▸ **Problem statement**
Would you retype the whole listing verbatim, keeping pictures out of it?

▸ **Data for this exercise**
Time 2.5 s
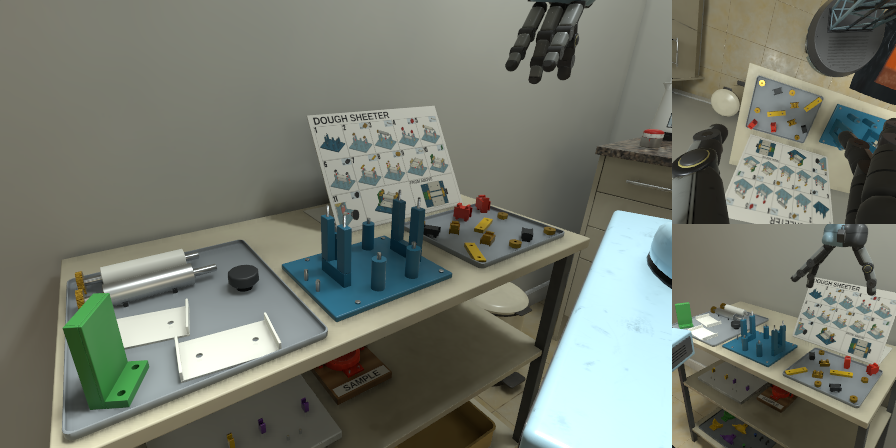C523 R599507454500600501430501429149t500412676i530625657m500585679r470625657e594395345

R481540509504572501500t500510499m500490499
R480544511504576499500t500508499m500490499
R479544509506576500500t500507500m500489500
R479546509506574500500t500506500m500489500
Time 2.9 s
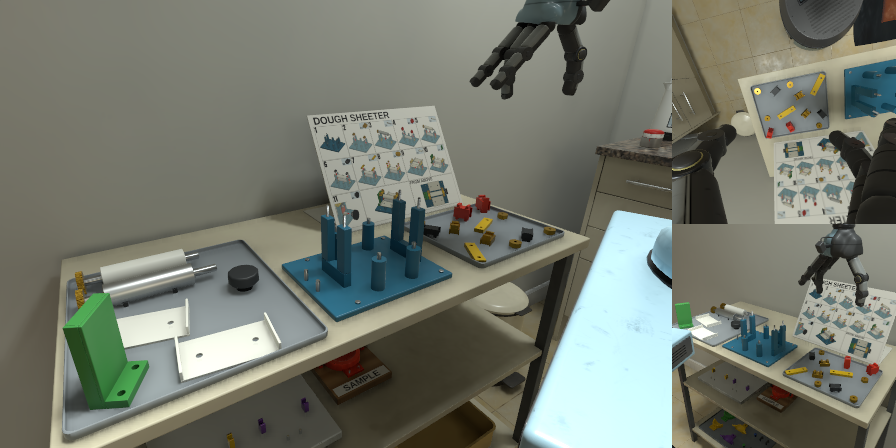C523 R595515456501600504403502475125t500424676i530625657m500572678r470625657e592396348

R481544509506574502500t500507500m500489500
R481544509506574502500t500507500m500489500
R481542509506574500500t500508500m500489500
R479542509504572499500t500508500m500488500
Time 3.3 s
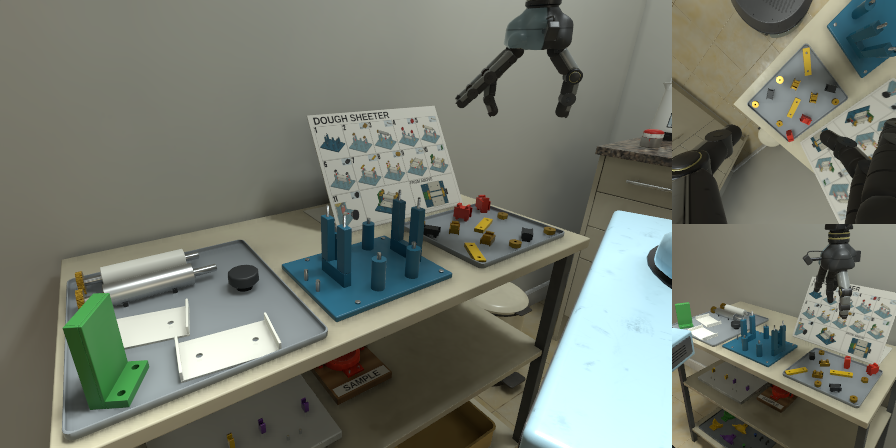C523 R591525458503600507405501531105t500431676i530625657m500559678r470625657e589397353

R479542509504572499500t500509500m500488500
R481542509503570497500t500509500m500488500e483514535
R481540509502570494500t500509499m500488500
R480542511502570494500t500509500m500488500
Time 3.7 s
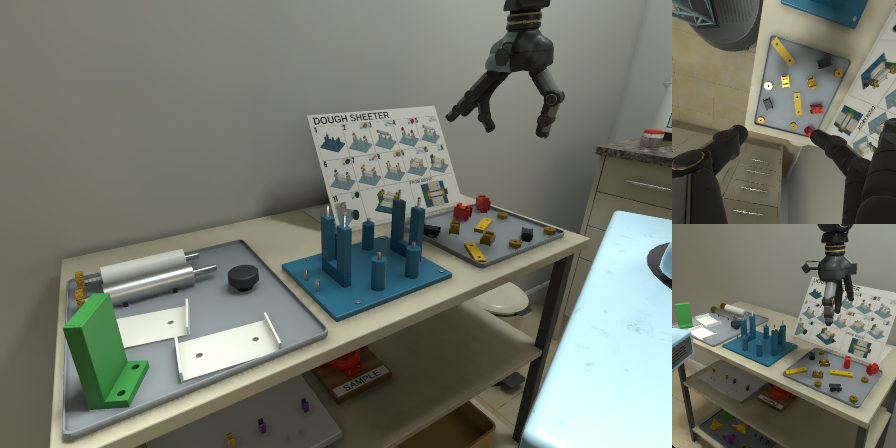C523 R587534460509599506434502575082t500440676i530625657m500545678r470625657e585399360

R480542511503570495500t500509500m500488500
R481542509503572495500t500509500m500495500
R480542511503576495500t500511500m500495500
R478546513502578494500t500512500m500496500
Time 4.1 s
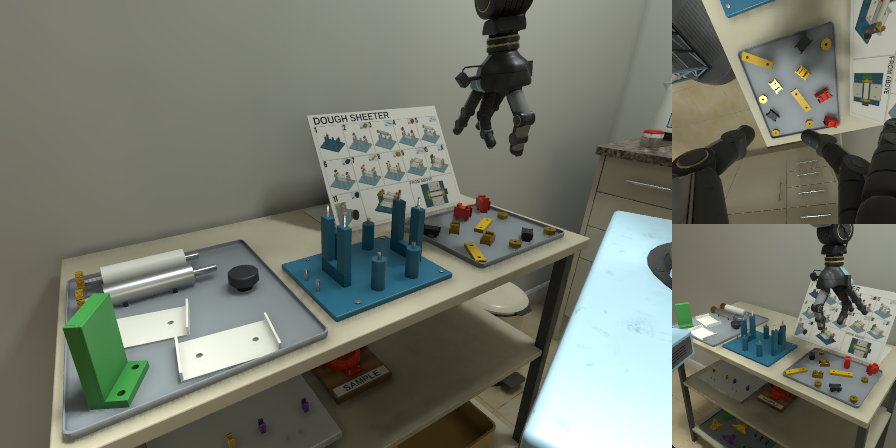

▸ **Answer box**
Time 2.5 s
C523 R599507454500600501430501429149t500412676i530625657m500585679r470625657e594395345

R481540509504572501500t500510499m500490499
R480544511504576499500t500508499m500490499
R479544509506576500500t500507500m500489500
R479546509506574500500t500506500m500489500
Time 2.9 s
C523 R595515456501600504403502475125t500424676i530625657m500572678r470625657e592396348

R481544509506574502500t500507500m500489500
R481544509506574502500t500507500m500489500
R481542509506574500500t500508500m500489500
R479542509504572499500t500508500m500488500
Time 3.3 s
C523 R591525458503600507405501531105t500431676i530625657m500559678r470625657e589397353

R479542509504572499500t500509500m500488500
R481542509503570497500t500509500m500488500e483514535
R481540509502570494500t500509499m500488500
R480542511502570494500t500509500m500488500
Time 3.7 s
C523 R587534460509599506434502575082t500440676i530625657m500545678r470625657e585399360

R480542511503570495500t500509500m500488500
R481542509503572495500t500509500m500495500
R480542511503576495500t500511500m500495500
R478546513502578494500t500512500m500496500
Time 4.1 s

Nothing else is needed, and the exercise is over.